Sophie Beach said, “Taking out foreign journalists is part of a broader strategy to control all information, including online voices. Chinese Digital Timesto the committee.
But it’s also part of a strategy to rewrite the global narrative about China, particularly its role in dealing with COVID.”
Spamuffing is Part of China’s Twitter Press
Attacks don’t just happen on Chinese networks. An analysis by researchers Danielle Cave and Albert Zhang from the Australian Strategic Policy Institute (ASPI), quoted on the Axios website, says that a campaign of attacks on female journalists working in Western outlets was conducted through a network of Twitter accounts called “Spamouflage.” associated with the Chinese state.
According to Axios, the attacks were acknowledged by Twitter, which says it has suspended more than 400 accounts for policy violations. The Chinese government has denied any involvement in the accounts.

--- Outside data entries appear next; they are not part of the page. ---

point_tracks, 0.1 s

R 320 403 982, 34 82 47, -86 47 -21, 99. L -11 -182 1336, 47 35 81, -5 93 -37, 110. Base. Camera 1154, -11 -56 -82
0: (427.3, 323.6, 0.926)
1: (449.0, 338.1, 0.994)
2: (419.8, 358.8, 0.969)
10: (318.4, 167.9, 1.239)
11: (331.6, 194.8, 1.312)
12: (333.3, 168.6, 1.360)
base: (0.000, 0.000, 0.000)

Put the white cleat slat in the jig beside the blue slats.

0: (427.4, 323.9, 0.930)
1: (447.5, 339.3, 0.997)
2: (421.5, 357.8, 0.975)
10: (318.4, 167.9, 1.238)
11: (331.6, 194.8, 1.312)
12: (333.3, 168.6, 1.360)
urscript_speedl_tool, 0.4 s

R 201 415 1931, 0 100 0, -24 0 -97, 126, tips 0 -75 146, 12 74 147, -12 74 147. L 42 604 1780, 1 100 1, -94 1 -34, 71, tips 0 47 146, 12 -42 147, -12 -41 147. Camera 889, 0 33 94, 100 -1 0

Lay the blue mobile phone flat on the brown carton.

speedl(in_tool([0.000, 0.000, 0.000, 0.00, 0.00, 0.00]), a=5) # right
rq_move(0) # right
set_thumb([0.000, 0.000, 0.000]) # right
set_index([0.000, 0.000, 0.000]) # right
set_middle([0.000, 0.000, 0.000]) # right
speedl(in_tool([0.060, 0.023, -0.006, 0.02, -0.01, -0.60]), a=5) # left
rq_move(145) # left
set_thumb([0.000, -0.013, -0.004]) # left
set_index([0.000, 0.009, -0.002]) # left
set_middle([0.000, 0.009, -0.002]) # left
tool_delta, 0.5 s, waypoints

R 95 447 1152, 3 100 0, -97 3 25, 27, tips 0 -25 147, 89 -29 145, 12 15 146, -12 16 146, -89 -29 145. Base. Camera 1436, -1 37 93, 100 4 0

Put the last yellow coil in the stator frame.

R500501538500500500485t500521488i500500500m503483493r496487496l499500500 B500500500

Pressure in China threatens foreign media work
CPJ’s China correspondent, journalist Iris Hsu, drew attention to how hostility towards foreign media professionals increased as the government’s crackdown on the press increased.
For CPJ, this response is directly linked to the criticism the country has received since the outbreak of the coronavirus.
As an example, Hsu cited attacks by international journalists who traveled to the city of Zhengzhou, Henan Province, in July 2021 to report on a major flood. There, residents accused them of “spreading rumors” and “destroying containment”. [imagem da] Chinese”.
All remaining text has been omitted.